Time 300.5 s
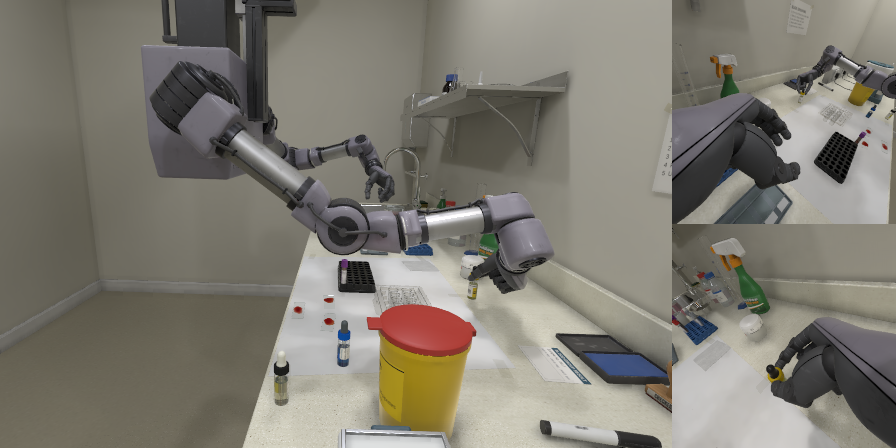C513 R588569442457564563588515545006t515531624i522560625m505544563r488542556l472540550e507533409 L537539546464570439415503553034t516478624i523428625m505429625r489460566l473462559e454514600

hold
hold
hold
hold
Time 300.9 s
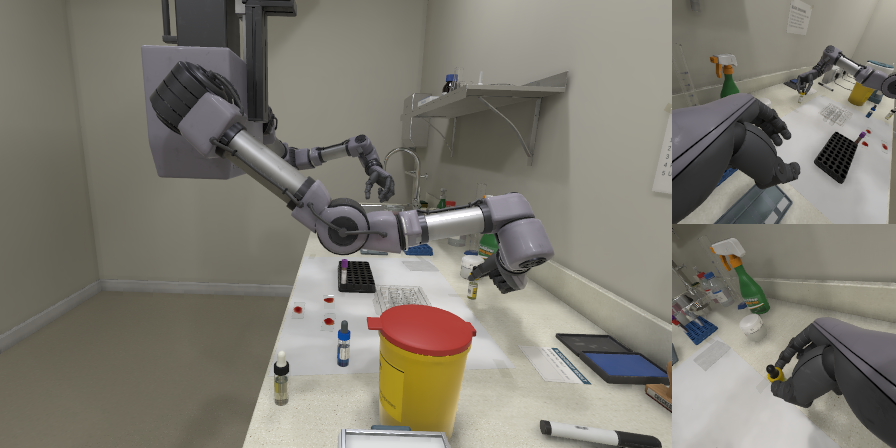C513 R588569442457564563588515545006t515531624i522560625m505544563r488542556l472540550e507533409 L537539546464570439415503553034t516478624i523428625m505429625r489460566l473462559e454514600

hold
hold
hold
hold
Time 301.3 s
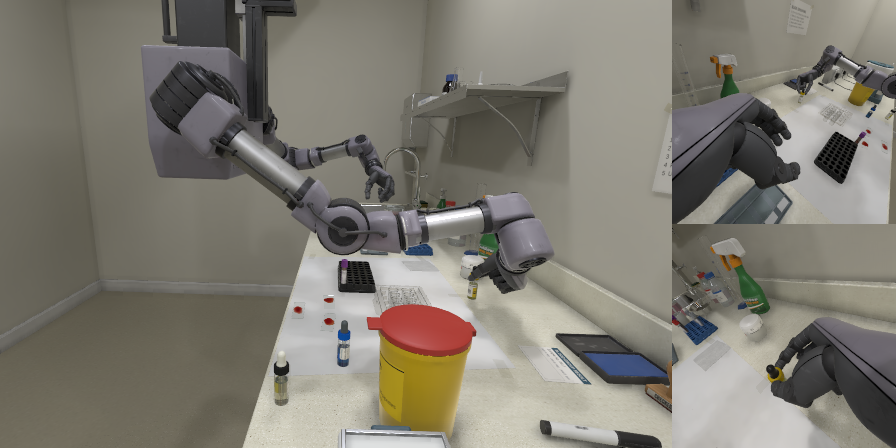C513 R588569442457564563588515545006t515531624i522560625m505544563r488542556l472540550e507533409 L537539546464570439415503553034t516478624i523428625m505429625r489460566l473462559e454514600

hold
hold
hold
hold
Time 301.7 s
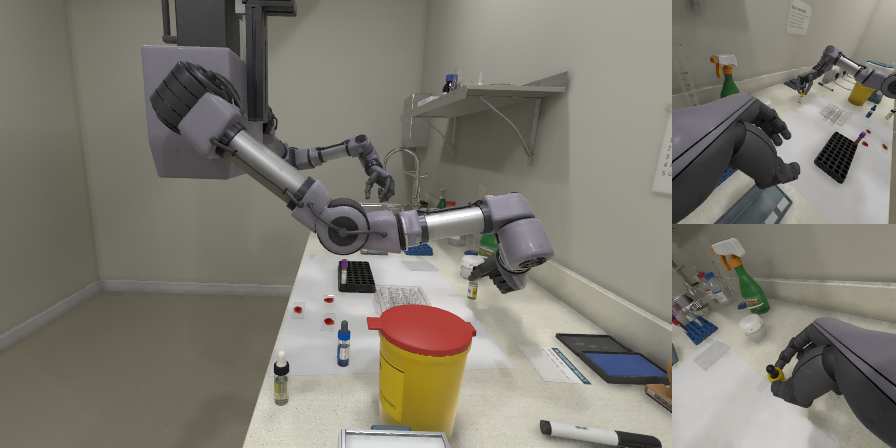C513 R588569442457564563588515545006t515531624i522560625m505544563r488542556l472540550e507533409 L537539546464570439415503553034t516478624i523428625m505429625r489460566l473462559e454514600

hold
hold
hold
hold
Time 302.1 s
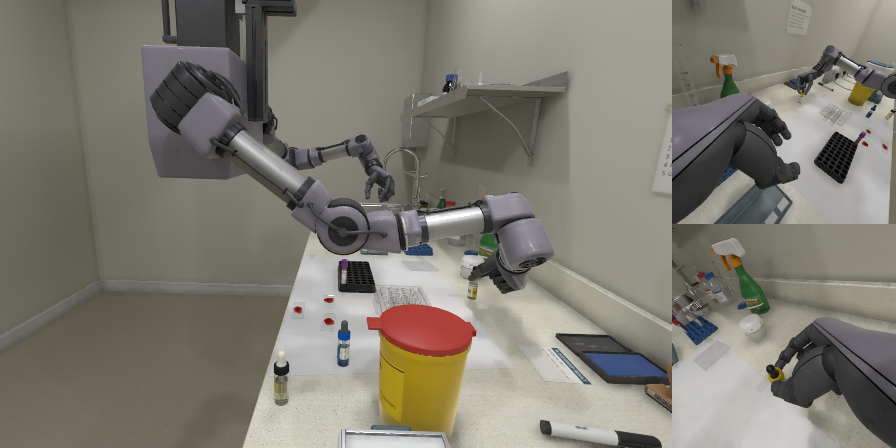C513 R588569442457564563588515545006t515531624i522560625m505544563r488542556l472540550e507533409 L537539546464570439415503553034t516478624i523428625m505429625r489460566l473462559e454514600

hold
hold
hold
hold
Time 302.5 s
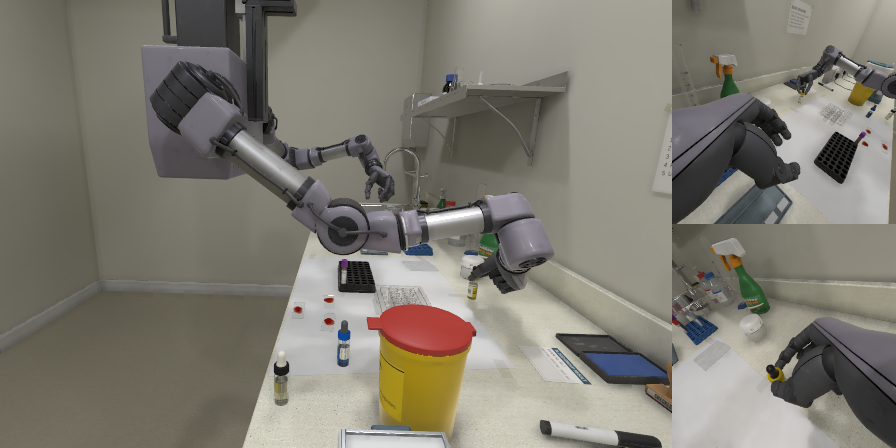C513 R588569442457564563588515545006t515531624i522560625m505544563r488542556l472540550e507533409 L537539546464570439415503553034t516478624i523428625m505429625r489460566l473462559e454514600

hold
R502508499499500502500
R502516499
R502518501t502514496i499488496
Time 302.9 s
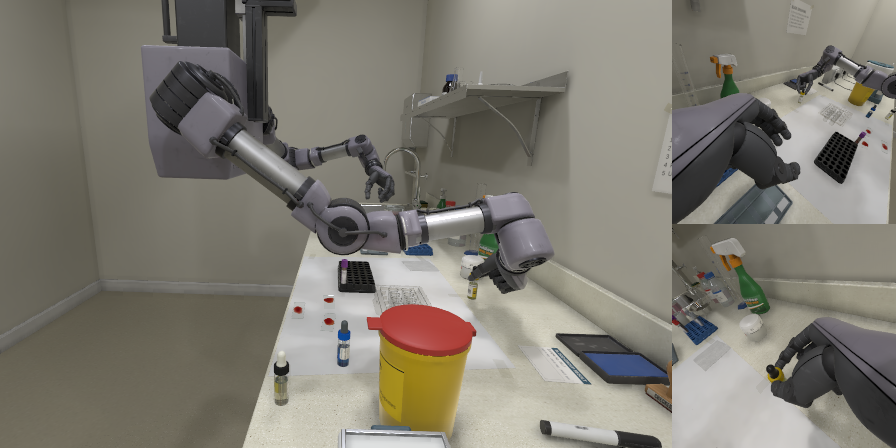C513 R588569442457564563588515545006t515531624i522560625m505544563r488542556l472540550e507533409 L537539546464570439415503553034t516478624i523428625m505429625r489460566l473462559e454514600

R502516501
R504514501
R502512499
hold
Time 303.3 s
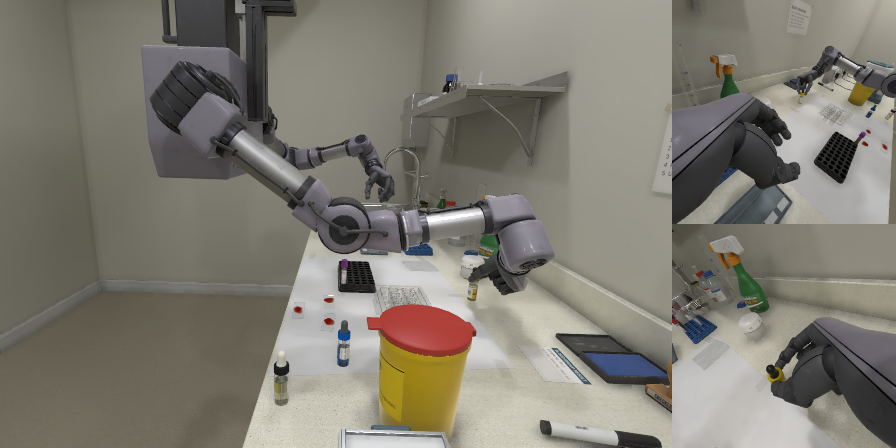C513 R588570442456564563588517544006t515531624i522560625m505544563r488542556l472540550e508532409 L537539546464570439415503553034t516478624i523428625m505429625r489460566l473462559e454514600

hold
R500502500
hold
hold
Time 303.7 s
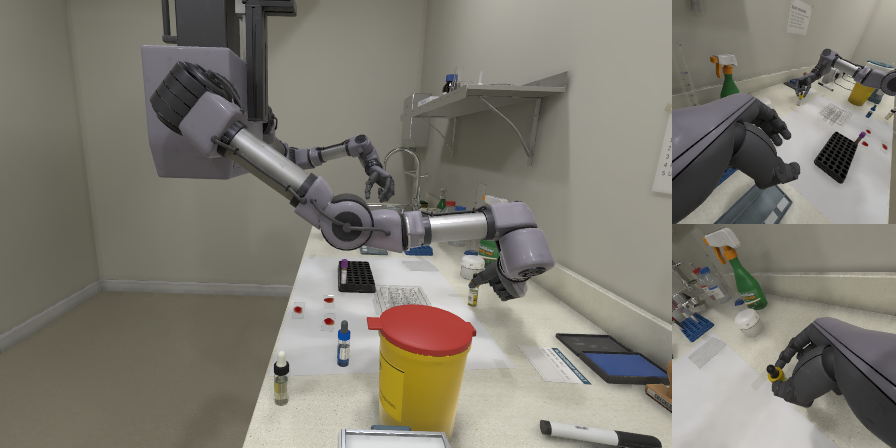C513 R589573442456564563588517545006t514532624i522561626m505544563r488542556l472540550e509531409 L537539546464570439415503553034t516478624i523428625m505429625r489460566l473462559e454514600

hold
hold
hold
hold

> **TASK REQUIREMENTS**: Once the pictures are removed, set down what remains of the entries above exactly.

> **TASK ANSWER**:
Time 300.5 s
C513 R588569442457564563588515545006t515531624i522560625m505544563r488542556l472540550e507533409 L537539546464570439415503553034t516478624i523428625m505429625r489460566l473462559e454514600

hold
hold
hold
hold
Time 300.9 s
C513 R588569442457564563588515545006t515531624i522560625m505544563r488542556l472540550e507533409 L537539546464570439415503553034t516478624i523428625m505429625r489460566l473462559e454514600

hold
hold
hold
hold
Time 301.3 s
C513 R588569442457564563588515545006t515531624i522560625m505544563r488542556l472540550e507533409 L537539546464570439415503553034t516478624i523428625m505429625r489460566l473462559e454514600

hold
hold
hold
hold
Time 301.7 s
C513 R588569442457564563588515545006t515531624i522560625m505544563r488542556l472540550e507533409 L537539546464570439415503553034t516478624i523428625m505429625r489460566l473462559e454514600

hold
hold
hold
hold
Time 302.1 s
C513 R588569442457564563588515545006t515531624i522560625m505544563r488542556l472540550e507533409 L537539546464570439415503553034t516478624i523428625m505429625r489460566l473462559e454514600

hold
hold
hold
hold
Time 302.5 s
C513 R588569442457564563588515545006t515531624i522560625m505544563r488542556l472540550e507533409 L537539546464570439415503553034t516478624i523428625m505429625r489460566l473462559e454514600

hold
R502508499499500502500
R502516499
R502518501t502514496i499488496
Time 302.9 s
C513 R588569442457564563588515545006t515531624i522560625m505544563r488542556l472540550e507533409 L537539546464570439415503553034t516478624i523428625m505429625r489460566l473462559e454514600

R502516501
R504514501
R502512499
hold
Time 303.3 s
C513 R588570442456564563588517544006t515531624i522560625m505544563r488542556l472540550e508532409 L537539546464570439415503553034t516478624i523428625m505429625r489460566l473462559e454514600

hold
R500502500
hold
hold
Time 303.7 s
C513 R589573442456564563588517545006t514532624i522561626m505544563r488542556l472540550e509531409 L537539546464570439415503553034t516478624i523428625m505429625r489460566l473462559e454514600

hold
hold
hold
hold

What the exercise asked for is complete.